One day in a beautiful summer afternoon, your regular physician asked you to come in for a further discussion on the results of your regular checkup. This has never happened before and you can literally feel your heart beginning to sink as your physician told you that they’ve detected a tumor inside your lungs. Before the physician can proceed any further, you’ve already begun sobbing at the cruel injustice that fate has dealt you and it wasn’t after you’ve showered your physician with stories about your pregnant spouse and how happy you were during the first ultrasound that your physician finally tells you that the tumor is benign. Well, that was much ado about nothing, wasn’t it?
The same thing applies to the financial market. The skills you’ve acquired from whatever trading courses you’ve completed and how many trading books you have read won’t be of much use if you can’t contextualize what each move in the market means. Whenever you see headlines with sensational word like market plunges or nosedives or other similar words, it might be a good idea to first ask why instead of how much. Just like how tumor can be either benign or malignant, a particular negative movement in the market can mean a number of different things, two of which is market correction and the more pervasive market crash.
Correction is the tool for creating better from worse
There is no absolute definition to what constitutes a market correction but it is generally accepted that a correction refers to a negative movement of at least 10% in the market, a specific index or even an individual stock. The key difference between a correction and a crash is the point at which it is measured. A correction refers to the 10% of its most recent high while a crash is irrespective of its most recent high. The reason why it is called a correction is because it usually happens to adjust for an overvaluation and during the middle of a general uptrend in the market. Some of the key indicators to know when it comes to a market correction are:
- They happen particularly often and for a relatively short time. Unlike crashes, which happens rarely but always violently and usually a precursor to a general recession, corrections are more regarded as part of a natural cycle of the market and at times, welcomed by experienced investors.
- They are both inevitable and unpredictable. The general wisdom is that it is almost always impossible trying to figure out if a particular movement is a crash or a correction. This is wrong, it is possible to figure out whether there’s an economic bubble or not and just how bad it’s going to be when it would eventually burst. In the 2015 film The Big Short, the character Michael Burry, played by Christian Bale in the film, predicted that the United States housing bubble is going to burst at some point, allowing himself to massively profit in 2008 by betting against it and the economist Robert Shiller won a Noble prize for predicting the dotcom bubble burst of the early 21st century.

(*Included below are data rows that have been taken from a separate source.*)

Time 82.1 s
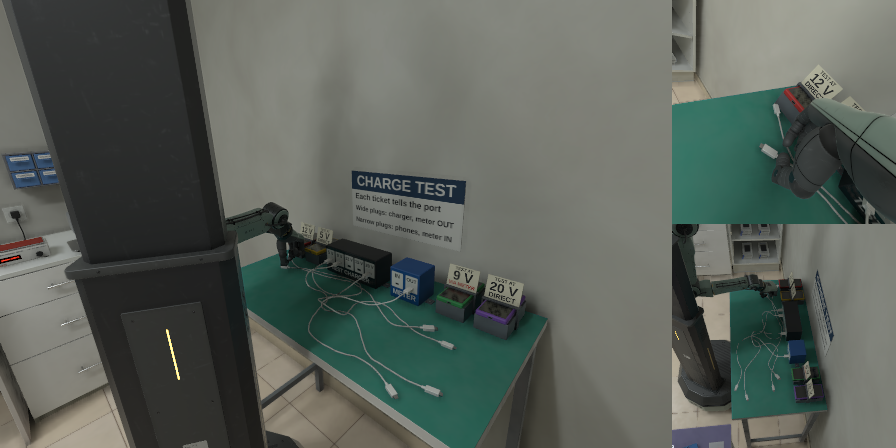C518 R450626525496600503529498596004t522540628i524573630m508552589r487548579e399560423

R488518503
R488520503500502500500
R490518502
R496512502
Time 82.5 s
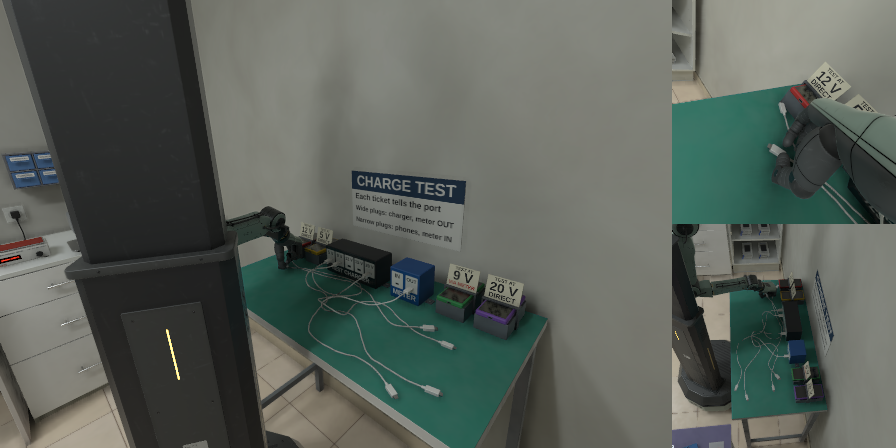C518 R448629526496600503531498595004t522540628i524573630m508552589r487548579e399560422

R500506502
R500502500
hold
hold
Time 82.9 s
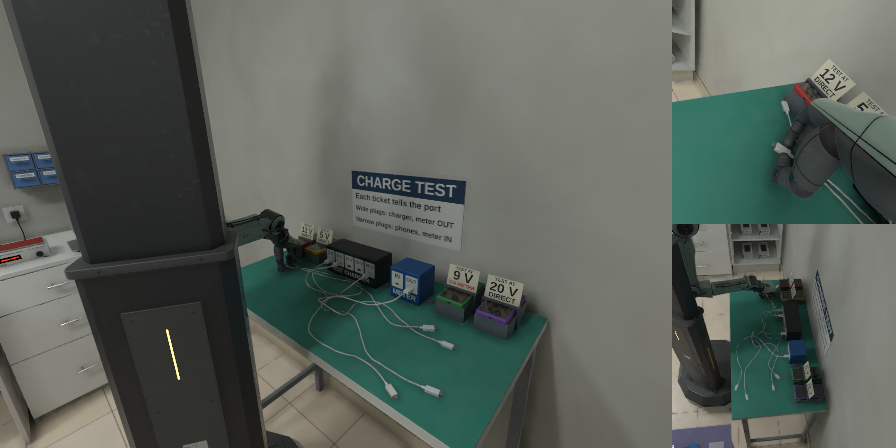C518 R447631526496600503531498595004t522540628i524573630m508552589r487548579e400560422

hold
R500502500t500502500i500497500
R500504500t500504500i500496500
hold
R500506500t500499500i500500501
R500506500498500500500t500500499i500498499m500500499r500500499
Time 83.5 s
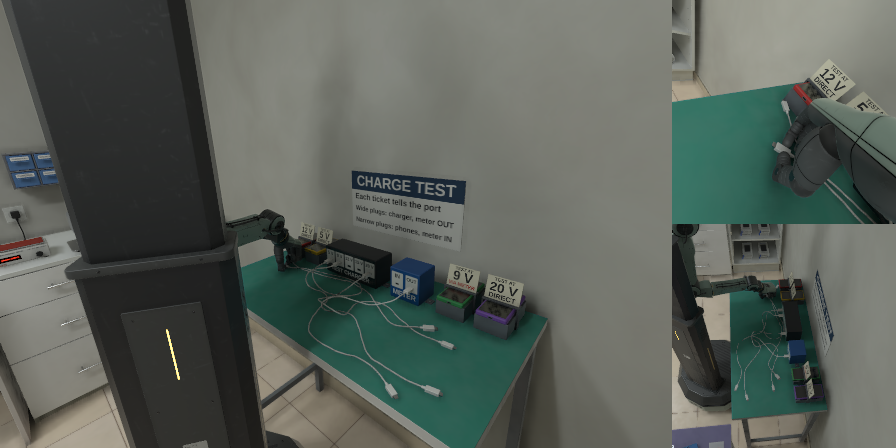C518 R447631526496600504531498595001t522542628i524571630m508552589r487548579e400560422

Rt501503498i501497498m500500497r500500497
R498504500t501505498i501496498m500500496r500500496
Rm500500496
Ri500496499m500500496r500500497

- They are used for reassessing your portfolio and gather on cheap stocks. Unlike in a crash that would usually trigger a recession or a bear market, correction is the perfect time to invest on some of the higher-valued stocks while prices are down because you know it’s going to bounce back relatively quickly.
If avoiding a crash is impossible, brace for it
As with correction, there is no absolute definition for a market crash but it is generally defined as a double-digit dip drop in a stock index in a relatively short amount of time, usually over the course of a few days due to the collapse of a speculative bubble. While the crash itself isn’t bad, it could lead to what is termed as panic selling, in which a mass withdrawal of investments occur due to pervasive fear, which acts as a self-fulfilling prophecy of some sort, making the matter even worse and usually lead to a general recession. As a crash is usually triggered by what the general market does, it is almost impossible for a single investor to avoid the impact of a crash, but it is possible to prepare for one by looking at the indicators, some of which are:
- They’re relatively rare but the impact is almost always extensive. The 2008 financial crisis lead to the demise of one of the biggest investment bank at the time, Lehman Brothers and pushed the US government to enact one of the biggest regulation changes since the Great Depression of the 20s with the Dodd-Frank act. The Japanese housing bubble burst of the early 90s ended the golden era of Japanese automotive industry and 10 years of economic stagnation commonly known as the Lost Decade.
- They arrive at the end of a bull market or a speculative bubble. All of the crash examples listed above happens when an economic bubble burst and if you stretch back all the way to the 18th century for the South Sea Bubble, where the titular company took advantage of Britain’s colonial expansion at the time to spread excessively exaggerated claims on opportunities within the New World which at one time raised the company’s stock price to £1,000, ten times its original price of £100 before falling back again.
- Each crash lead to tighter regulations. Probably the only silver lining to be gathered from a crash is this; they almost always lead to stricter financial regulations and systematic improvements, enacted to keep the same crash from happening again. While there has been notable crashes in the last few years, the impact from these cases have been mostly isolated, like the Chinese stock market bubble of 2015 that prompted a response from the Chinese government that same year which helped mitigate the effects
Correction and crash are two completely different things but they have one thing in common, you should stay calm in response to these two movements. Correction is only temporary, so holding your position is advisable while with a crash, engaging in a panic selling will only exacerbate the problem and selling your stocks at a low price isn’t exactly a good idea in the first place. The only thing you can do when it comes to crashes is to prepare for it, either by diversifying your portfolio or selling your stocks before a crash happens.